3. It shows up as the OCPD on an arc flash study and controls the opening time in the event of an arc flash. This makes it critical equipment from a life/safety point of view. As a secondary effort we may want to look at tripping of the next upstream device (basically eliminate the breaker under question) and see what happens...the practical impact may be the same (PPE level doesn't change) in which case we can say that protection is sufficient (doubly protected) so with frequency of failure so low, no need to test. Or we may just eat it or find that we need to test in general and live with the result. This means that quite often MCC main breakers or breakers feeding MCC's (particularly with main lug only) would need to be tested with some frequency to ensure correct operation.
4. It's the main breaker in a high resistance system with ground fault protection.

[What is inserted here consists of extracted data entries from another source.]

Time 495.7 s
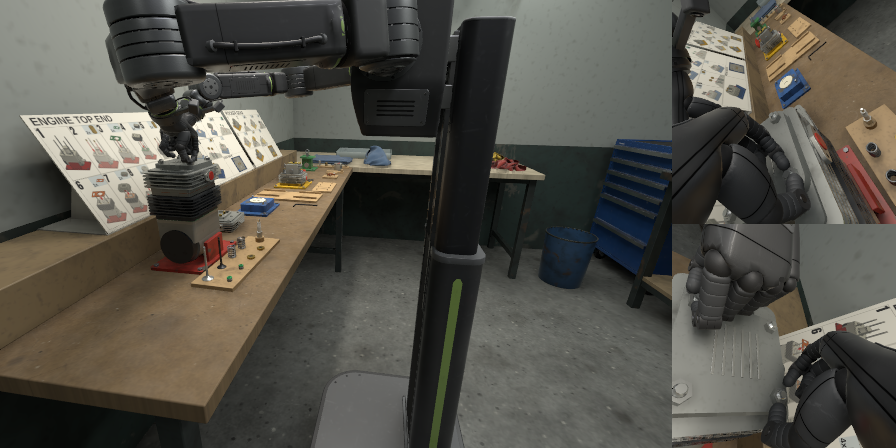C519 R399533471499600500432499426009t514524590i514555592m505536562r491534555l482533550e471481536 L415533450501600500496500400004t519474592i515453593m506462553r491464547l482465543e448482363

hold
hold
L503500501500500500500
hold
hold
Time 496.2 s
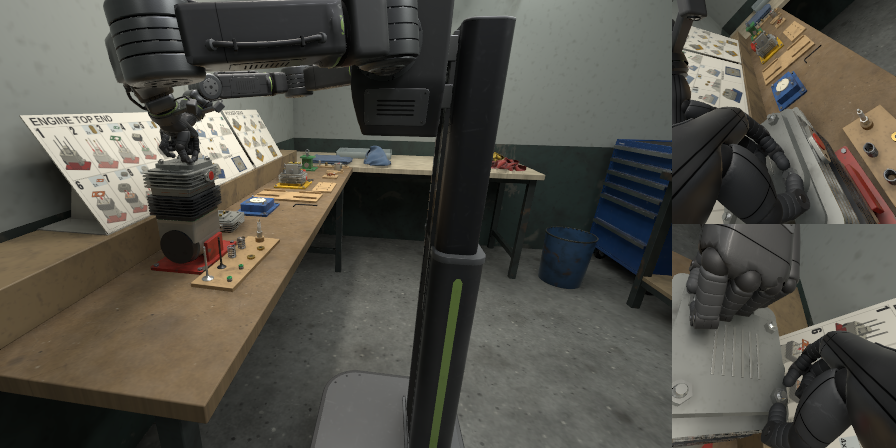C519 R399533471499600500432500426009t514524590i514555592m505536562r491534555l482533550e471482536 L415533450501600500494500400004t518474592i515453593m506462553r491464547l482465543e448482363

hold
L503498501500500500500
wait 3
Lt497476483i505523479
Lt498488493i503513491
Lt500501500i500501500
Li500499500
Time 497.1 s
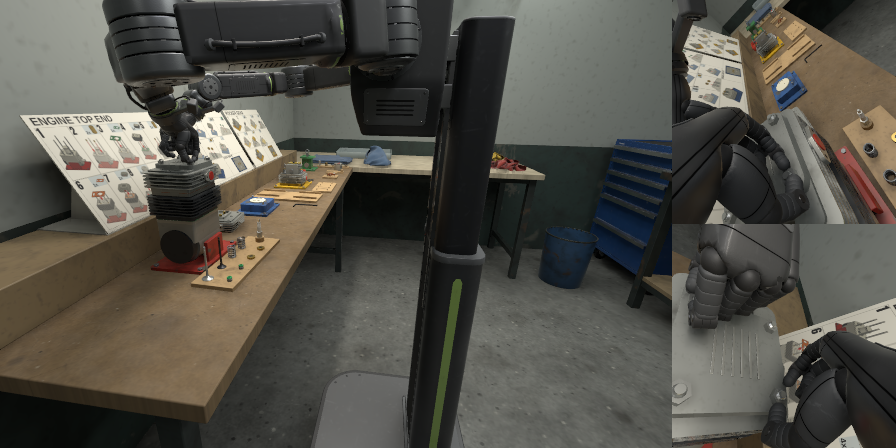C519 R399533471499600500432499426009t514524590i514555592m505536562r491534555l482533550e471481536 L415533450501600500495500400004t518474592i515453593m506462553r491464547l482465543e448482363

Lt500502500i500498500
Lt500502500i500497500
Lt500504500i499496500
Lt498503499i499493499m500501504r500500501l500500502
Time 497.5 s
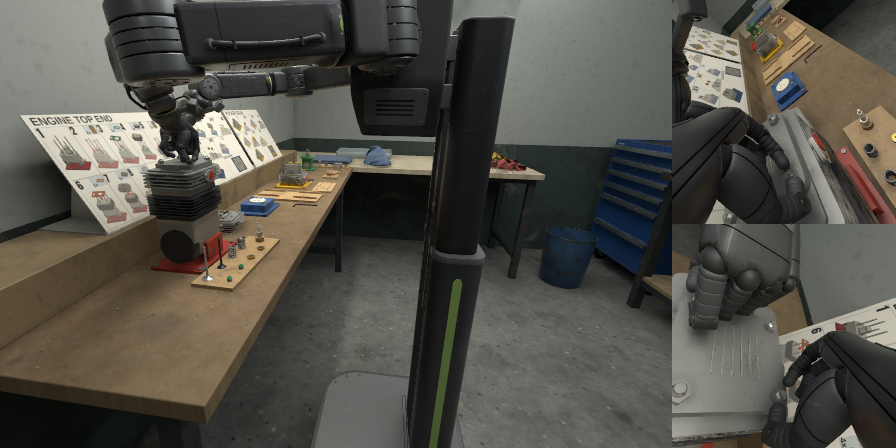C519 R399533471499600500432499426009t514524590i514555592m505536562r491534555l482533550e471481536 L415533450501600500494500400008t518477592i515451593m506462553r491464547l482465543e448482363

Your cleaning example as a PM (as opposed to PdM) is a good one. This is an example of a variable-length PM frequency though. It depends on where it's at. Say you have a customer with a coal loadout facility (like I do). That equipment can get pretty filthy in a year's time. This is as opposed to a lot of power plants with great ventilation and filtering where after 10 years plus it still passes the "white glove" test.

Same thing can be said but is on more of a fixed schedule for lubricating open frame breakers. Most of them use Mobil 28 where the oils in the grease tend to evaporate, requiring periodic relubrication and most manufacturers specify every 3 years. Newer ones are starting to use Molykote 3451 which has at least an 8-10 year operating life according to third party (Dobles) testing.

Either way, the key thing is if it is critical equipment or potentially critical or not. If it's not, then we run to failure. If it is, then if there is a cost effective and proven predictive or preventative maintenance actiivity, we do that. For example do you change your oil in your car/truck? If you don't, it quickly fails. That's preventative maintenance at it's finest. Second do you check air pressure in your tires routinely? If you don't it can be come a serious safety problem and/or lead to lowered efficiency. So it's kind of a middle of the road sort of thing. Now, do you check the coolant pressure in your car/truck air conditioning system? Almost nobody does. That's an example of a noncritical system. The result of a failure, even if you live in the South, is really more of an inconvenience. You can always roll down the windows. But a lot of car/truck owner's manuals specifically say to check this on some particular maintenance frequency. If the coolant level gets low all you do is top it off and/or eventually start looking at replacing lines, seals, and pumps if it gets to the point where the leak is an issue. But basically the normal practice is to run to failure on air conditioning.

So I'm not advocating for not doing maintenance at all...far from it. What I'm advocating for is that the mainteannce standards are just that and are focussed on reliability while a standard that applies to safety would have a slightly different and much more restricted scope of focussing on the portion of the reliability standard that addresses safety. A great example is the difference between a "failure to trip" and a "trips too soon" failure with a circuit breaker. From a reliability point of view, both are bad. From a safety point of view, tripping too soon is harmless but failure to trip is basically the ultimate hidden failure issue.